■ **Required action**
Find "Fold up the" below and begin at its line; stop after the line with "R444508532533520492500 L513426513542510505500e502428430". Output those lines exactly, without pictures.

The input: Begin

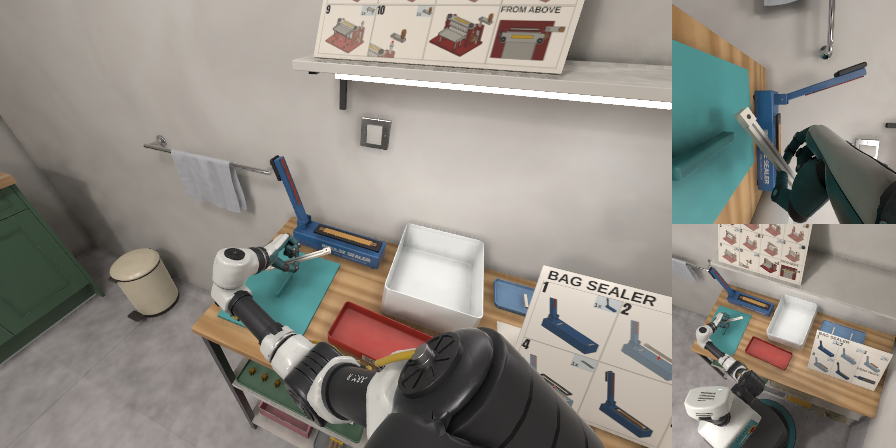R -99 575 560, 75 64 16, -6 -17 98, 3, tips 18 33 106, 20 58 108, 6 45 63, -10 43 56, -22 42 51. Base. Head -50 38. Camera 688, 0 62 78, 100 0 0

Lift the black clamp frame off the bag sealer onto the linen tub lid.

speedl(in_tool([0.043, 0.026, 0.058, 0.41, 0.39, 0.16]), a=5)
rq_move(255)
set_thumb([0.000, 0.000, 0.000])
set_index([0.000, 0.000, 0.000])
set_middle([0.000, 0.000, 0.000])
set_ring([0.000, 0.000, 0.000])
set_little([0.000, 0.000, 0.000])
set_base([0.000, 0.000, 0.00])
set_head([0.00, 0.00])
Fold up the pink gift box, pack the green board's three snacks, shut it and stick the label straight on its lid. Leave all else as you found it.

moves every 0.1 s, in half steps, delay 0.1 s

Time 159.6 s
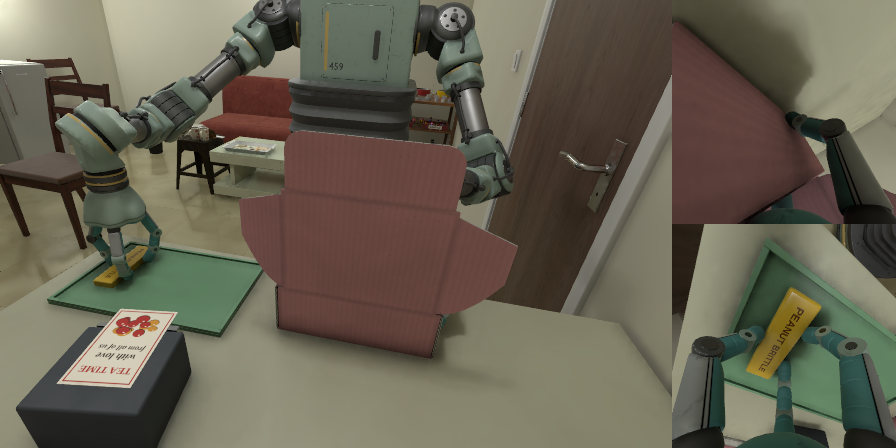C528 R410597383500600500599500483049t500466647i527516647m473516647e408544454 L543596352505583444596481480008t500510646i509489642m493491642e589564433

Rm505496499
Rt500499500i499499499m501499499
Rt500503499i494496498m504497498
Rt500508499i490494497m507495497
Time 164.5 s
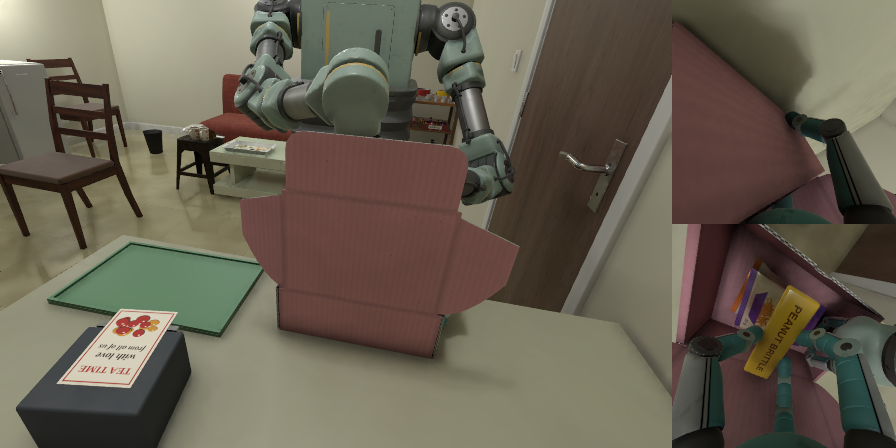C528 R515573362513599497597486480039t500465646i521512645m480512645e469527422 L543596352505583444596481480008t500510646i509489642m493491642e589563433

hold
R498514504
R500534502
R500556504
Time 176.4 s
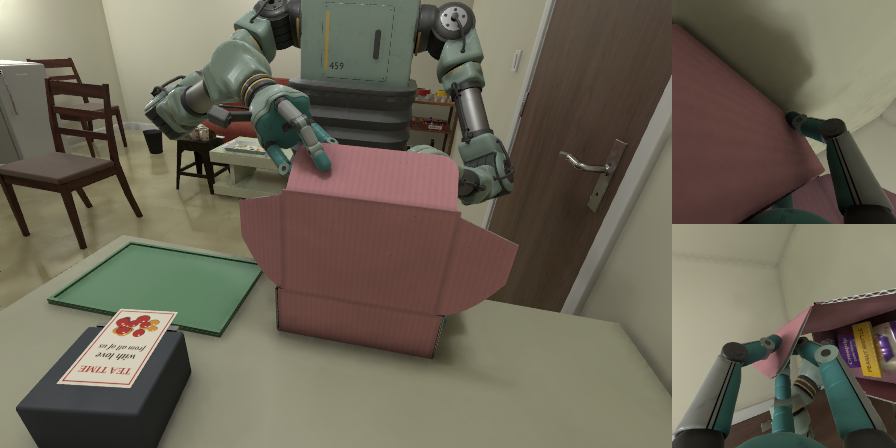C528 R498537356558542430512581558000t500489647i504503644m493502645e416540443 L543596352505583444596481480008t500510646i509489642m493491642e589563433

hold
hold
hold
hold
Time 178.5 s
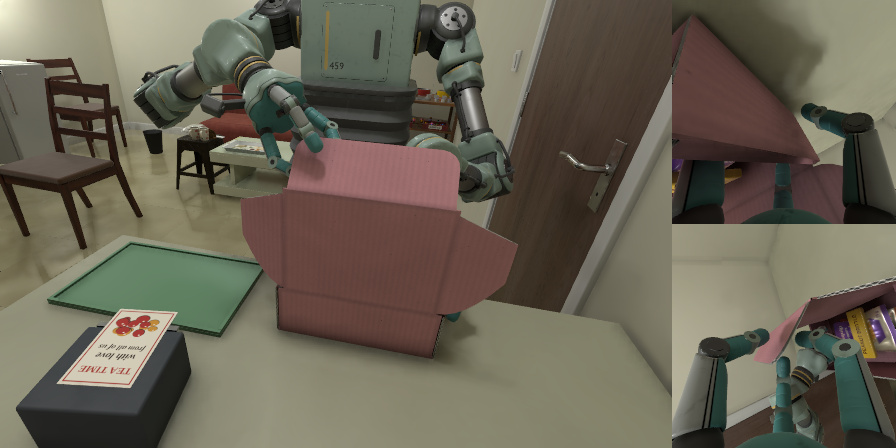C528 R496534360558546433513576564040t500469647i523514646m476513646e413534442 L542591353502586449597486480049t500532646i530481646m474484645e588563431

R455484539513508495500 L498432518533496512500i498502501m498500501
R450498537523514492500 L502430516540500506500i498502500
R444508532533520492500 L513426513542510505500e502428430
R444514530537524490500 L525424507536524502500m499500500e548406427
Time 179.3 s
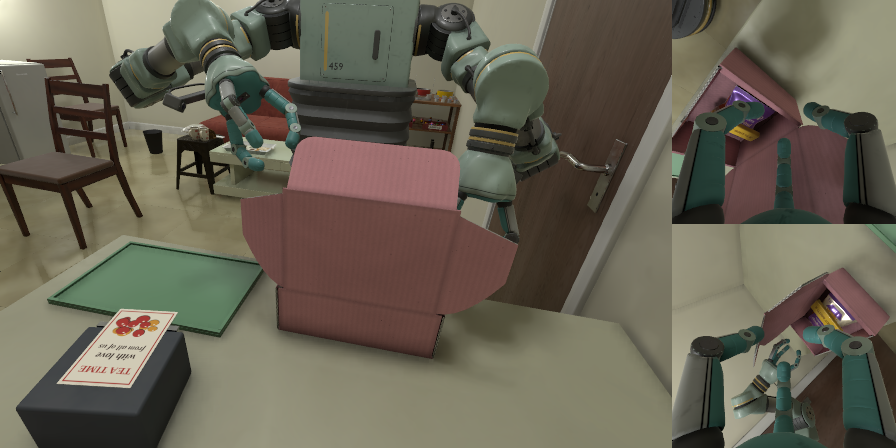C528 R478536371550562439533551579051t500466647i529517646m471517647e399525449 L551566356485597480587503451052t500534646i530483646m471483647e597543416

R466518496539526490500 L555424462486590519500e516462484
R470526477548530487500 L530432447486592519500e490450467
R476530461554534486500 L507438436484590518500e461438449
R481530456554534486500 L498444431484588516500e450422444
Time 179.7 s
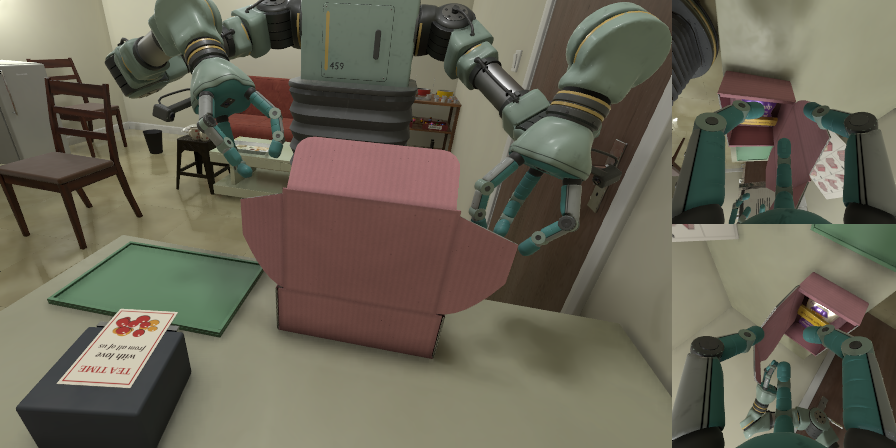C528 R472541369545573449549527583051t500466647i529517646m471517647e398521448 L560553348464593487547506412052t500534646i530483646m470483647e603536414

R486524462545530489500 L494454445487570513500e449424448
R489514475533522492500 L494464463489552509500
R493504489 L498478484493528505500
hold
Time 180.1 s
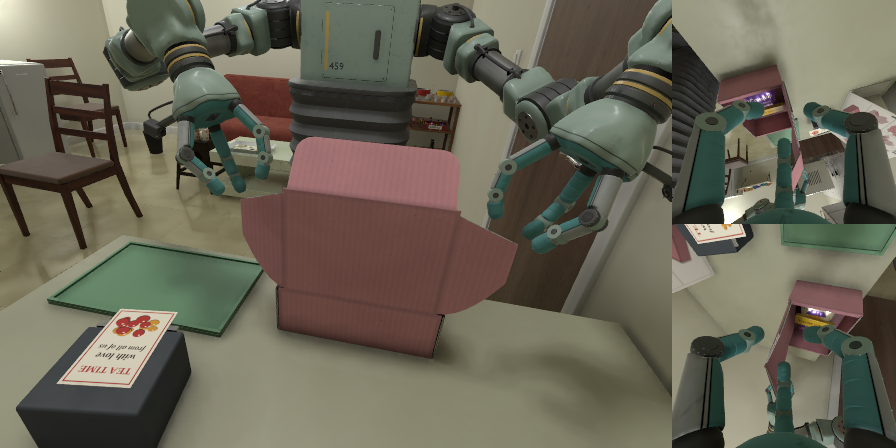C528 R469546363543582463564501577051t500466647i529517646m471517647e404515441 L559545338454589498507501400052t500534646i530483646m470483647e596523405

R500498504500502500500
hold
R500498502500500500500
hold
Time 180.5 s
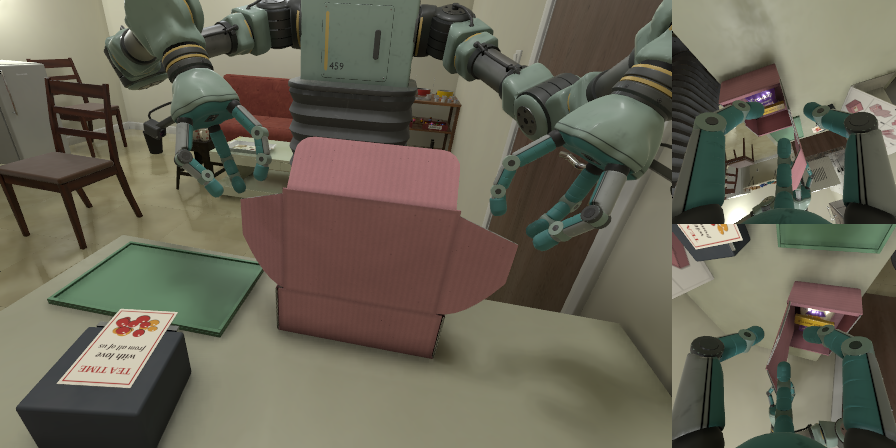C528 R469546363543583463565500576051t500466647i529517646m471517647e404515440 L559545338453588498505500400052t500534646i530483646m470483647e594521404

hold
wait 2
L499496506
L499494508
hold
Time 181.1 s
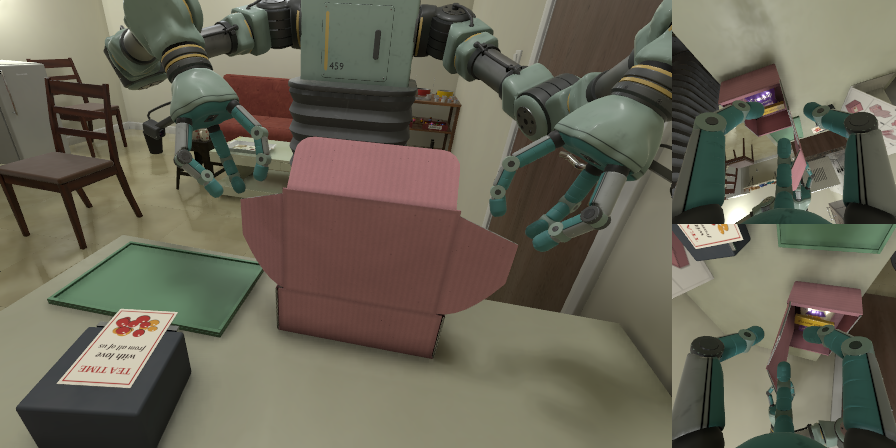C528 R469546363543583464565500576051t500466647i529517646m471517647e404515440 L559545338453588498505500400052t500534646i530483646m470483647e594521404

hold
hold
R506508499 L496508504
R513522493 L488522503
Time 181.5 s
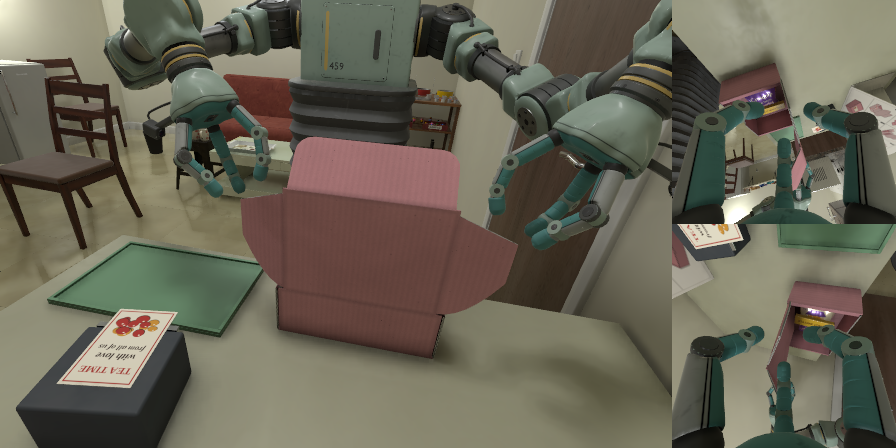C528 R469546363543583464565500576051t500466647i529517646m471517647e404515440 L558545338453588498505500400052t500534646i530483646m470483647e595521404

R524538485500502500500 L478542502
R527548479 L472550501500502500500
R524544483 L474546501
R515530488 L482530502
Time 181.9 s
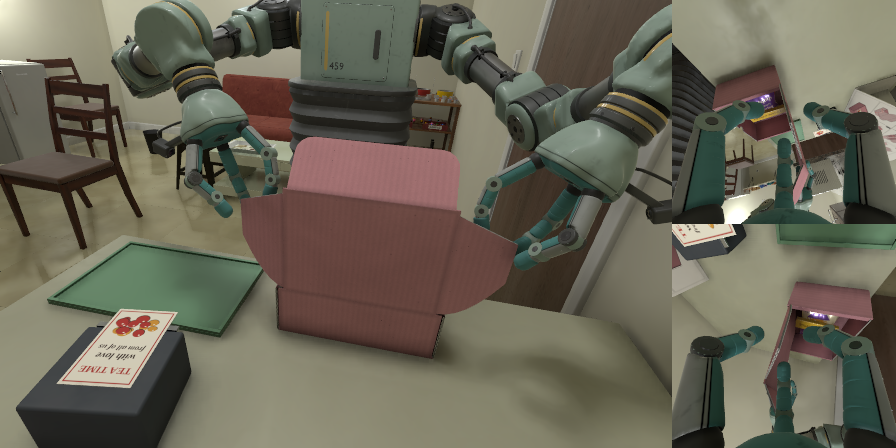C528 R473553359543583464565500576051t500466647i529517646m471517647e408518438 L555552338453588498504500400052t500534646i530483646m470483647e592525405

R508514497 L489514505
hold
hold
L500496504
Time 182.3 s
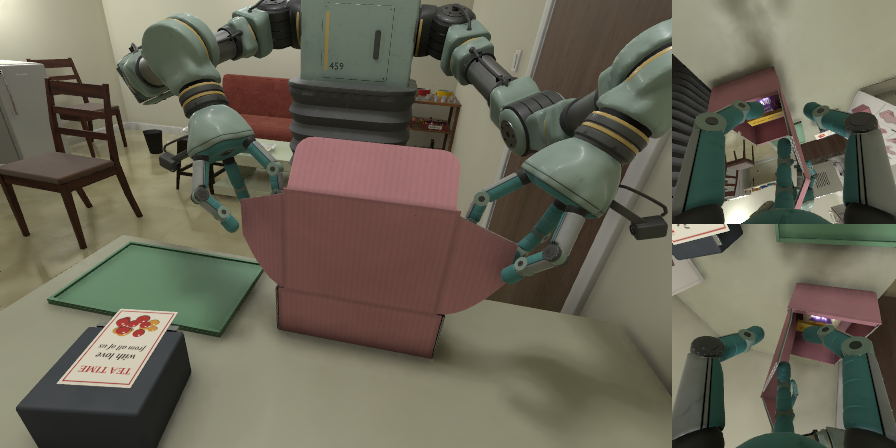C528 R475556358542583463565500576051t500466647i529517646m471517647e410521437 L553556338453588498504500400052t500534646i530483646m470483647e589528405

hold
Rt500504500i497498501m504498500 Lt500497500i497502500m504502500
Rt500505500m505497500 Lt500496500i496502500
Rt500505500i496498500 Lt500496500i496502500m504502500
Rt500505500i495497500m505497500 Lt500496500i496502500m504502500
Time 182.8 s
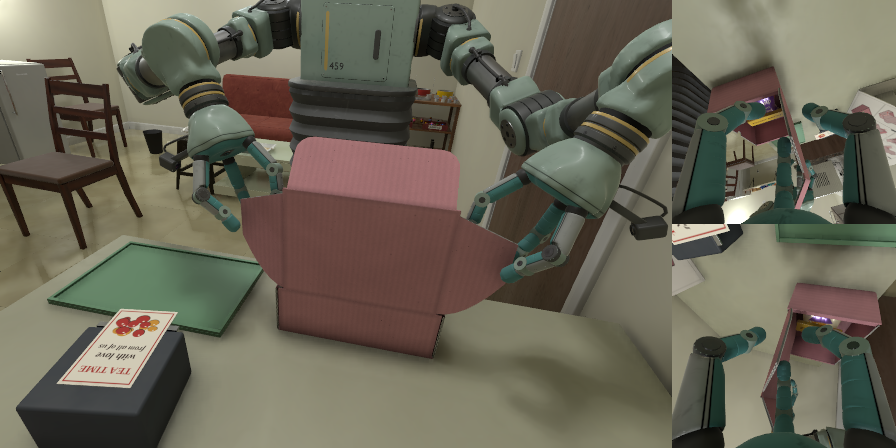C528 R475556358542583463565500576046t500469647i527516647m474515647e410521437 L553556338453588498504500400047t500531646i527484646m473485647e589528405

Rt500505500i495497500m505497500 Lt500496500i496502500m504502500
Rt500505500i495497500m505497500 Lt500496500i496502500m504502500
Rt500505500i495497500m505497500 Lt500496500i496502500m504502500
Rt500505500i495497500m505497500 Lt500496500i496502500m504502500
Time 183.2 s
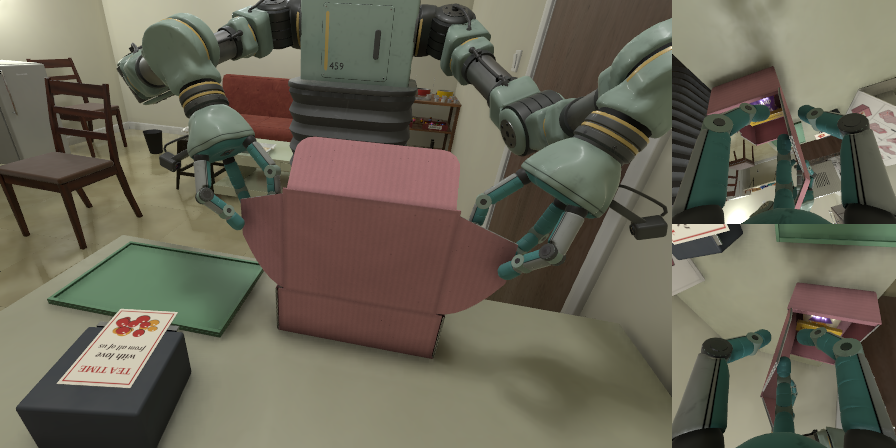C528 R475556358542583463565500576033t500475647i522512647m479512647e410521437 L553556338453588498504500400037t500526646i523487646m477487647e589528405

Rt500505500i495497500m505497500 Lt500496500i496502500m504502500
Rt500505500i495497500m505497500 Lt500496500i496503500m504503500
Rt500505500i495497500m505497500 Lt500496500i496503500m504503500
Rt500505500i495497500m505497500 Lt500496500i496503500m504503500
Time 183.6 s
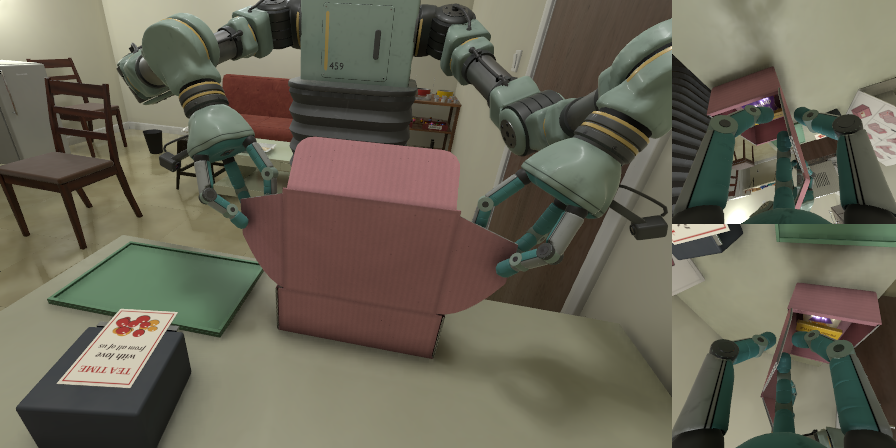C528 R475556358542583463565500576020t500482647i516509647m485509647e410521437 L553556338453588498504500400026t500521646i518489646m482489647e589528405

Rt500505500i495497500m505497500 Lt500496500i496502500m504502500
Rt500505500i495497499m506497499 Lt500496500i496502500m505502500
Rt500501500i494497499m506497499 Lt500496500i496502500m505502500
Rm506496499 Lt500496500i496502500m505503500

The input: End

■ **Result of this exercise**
Fold up the pink gift box, pack the green board's three snacks, shut it and stick the label straight on its lid. Leave all else as you found it.

moves every 0.1 s, in half steps, delay 0.1 s

Time 159.6 s
C528 R410597383500600500599500483049t500466647i527516647m473516647e408544454 L543596352505583444596481480008t500510646i509489642m493491642e589564433

Rm505496499
Rt500499500i499499499m501499499
Rt500503499i494496498m504497498
Rt500508499i490494497m507495497
Time 164.5 s
C528 R515573362513599497597486480039t500465646i521512645m480512645e469527422 L543596352505583444596481480008t500510646i509489642m493491642e589563433

hold
R498514504
R500534502
R500556504
Time 176.4 s
C528 R498537356558542430512581558000t500489647i504503644m493502645e416540443 L543596352505583444596481480008t500510646i509489642m493491642e589563433

hold
hold
hold
hold
Time 178.5 s
C528 R496534360558546433513576564040t500469647i523514646m476513646e413534442 L542591353502586449597486480049t500532646i530481646m474484645e588563431

R455484539513508495500 L498432518533496512500i498502501m498500501
R450498537523514492500 L502430516540500506500i498502500
R444508532533520492500 L513426513542510505500e502428430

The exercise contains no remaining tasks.